Activated lung interstitial macrophages are a prominent site of SARS-CoV-2 infection and focus of inflammation

A group from Department of Biochemistry, Stanford University School of Medicine, Stanford, CA, USA, etc. has identified activated interstitial macrophages as a prominent site of SARS-CoV-2 viral takeover and focus of inflammation.
https://www.biorxiv.org/content/10.1101/2022.05.10.491266v1.full

Here, an experimental model of SARS-CoV-2 infection was proposed to allow systematic interrogation of the early molecular events and pathogenic mechanism of COVID-19 at cellular resolution in native human lung tissue.
To define the early events of SARS-CoV-2 infection in human lung, thick sections (~300-500 µm “slices”) of fresh lung tissue were prepared from therapeutic surgical resections or organ donors, and placed the slices in culture medium containing DMEM/F12 and 10% FBS. Then those tissue slices were infected with SARS-CoV-2 (USA-WA1/2020) at a multiplicity of infection (MOI) of 1 for two hours, and the cultures continued for 24 or 72 hours to allow infection to proceed.

To characterize viral and host gene expression during SARS-CoV-2 infection, slices were dissociated and analyzed by single-cell RNA sequencing. Multiplexed single molecule fluorescence in situ hybridization (smFISH) of the infected lung slices were also performed to simultaneously detect positive strand viral RNA (S gene probe), negative strand viral RNA (replication intermediate, Orf1ab gene probe), the canonical viral receptor ACE2, and markers of the infected cell types detected in scRNA-seq.

The results indicate that the most susceptible lung target of SARS-CoV-2 and focus of inflammation is activated interstitial macrophages. In this newly characterized lung macrophage subtype, viral RNA amplification results in host cell takeover with viral transcripts comprising up to 60% of the total cellular transcriptome. During takeover, there is cell-autonomous induction of an interferon-dominated inflammatory response, including induction of chemokines that can recruit local innate immune cells expressing the cognate receptors (CCL8, CCL2, CCL13, CXCL10). Takeover also induces expression of cytokine IL6, the potent inflammatory molecule central to cytokine storm. Thus, SARS-CoV-2 infection and takeover of interstitial macrophages and interferon-dominated induction of this suite of chemokines and cytokines forms a focus of lung inflammation and immune infiltration, which we propose initiates the transition from COVID-19 pneumonia to ARDS.

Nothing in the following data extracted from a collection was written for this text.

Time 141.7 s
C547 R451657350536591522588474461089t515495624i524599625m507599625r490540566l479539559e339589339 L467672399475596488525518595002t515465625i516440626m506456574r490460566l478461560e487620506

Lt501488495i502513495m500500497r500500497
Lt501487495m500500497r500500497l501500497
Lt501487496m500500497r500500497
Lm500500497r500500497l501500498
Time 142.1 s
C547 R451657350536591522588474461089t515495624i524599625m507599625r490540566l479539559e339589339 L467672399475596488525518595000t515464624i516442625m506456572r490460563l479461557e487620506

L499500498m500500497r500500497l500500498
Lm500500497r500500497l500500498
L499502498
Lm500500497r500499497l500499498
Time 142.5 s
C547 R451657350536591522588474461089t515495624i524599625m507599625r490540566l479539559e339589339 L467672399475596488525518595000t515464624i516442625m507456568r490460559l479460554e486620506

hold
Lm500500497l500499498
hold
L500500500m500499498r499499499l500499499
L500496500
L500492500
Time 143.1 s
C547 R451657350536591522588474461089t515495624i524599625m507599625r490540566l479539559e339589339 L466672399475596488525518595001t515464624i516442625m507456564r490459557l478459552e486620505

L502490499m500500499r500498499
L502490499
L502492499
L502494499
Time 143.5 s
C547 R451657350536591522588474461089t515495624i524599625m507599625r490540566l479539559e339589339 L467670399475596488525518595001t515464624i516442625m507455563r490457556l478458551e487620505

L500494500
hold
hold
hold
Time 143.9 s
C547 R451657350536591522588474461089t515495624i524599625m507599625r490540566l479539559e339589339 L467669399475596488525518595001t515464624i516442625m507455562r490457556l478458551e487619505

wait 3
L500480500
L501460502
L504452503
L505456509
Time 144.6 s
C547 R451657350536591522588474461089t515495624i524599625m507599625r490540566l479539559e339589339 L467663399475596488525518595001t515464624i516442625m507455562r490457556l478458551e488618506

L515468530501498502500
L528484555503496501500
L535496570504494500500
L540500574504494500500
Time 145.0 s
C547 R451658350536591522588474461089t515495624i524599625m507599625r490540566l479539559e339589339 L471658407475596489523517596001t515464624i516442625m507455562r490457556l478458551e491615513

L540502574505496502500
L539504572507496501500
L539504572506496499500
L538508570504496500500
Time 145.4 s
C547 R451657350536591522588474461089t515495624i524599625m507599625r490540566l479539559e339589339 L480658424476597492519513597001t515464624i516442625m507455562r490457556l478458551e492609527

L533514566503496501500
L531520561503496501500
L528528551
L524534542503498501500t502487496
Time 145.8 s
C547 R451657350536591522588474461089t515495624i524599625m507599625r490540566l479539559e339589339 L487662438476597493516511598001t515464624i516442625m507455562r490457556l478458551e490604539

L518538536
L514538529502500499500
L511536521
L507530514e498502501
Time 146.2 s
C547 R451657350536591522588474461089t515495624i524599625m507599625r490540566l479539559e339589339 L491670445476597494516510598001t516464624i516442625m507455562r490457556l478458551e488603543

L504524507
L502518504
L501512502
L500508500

To explore the mechanism of SARS-CoV-2 entry into human lung macrophages, a modified recombinant Spike-pseudotyped lentivirus system was applied. Treatment of purified lung macrophages with hydroxychloroquine, a lysosomal protease inhibitor, or cytochalasin D did not block infection by the lentivirus across a wide range of concentrations. This indicates that Spike-mediated entry into lung macrophages does not require phagocytosis. Then, neutralization assays using three potent anti-Spike monoclonal antibodies (mAbs) were evaluated. Although each of these mAbs robustly inhibited lentivirus infection of HeLa-ACE2/TMPRSS2 at nanomolar concentrations, none reduced lentivirus infection of purified lung macrophages. Thus, this means that spike-mediated entry into lung macrophages occurs by a potentially novel mechanism that does not require phagocytosis or the ACE2-interacting receptor binding motif of the SARS-CoV-2 Spike protein.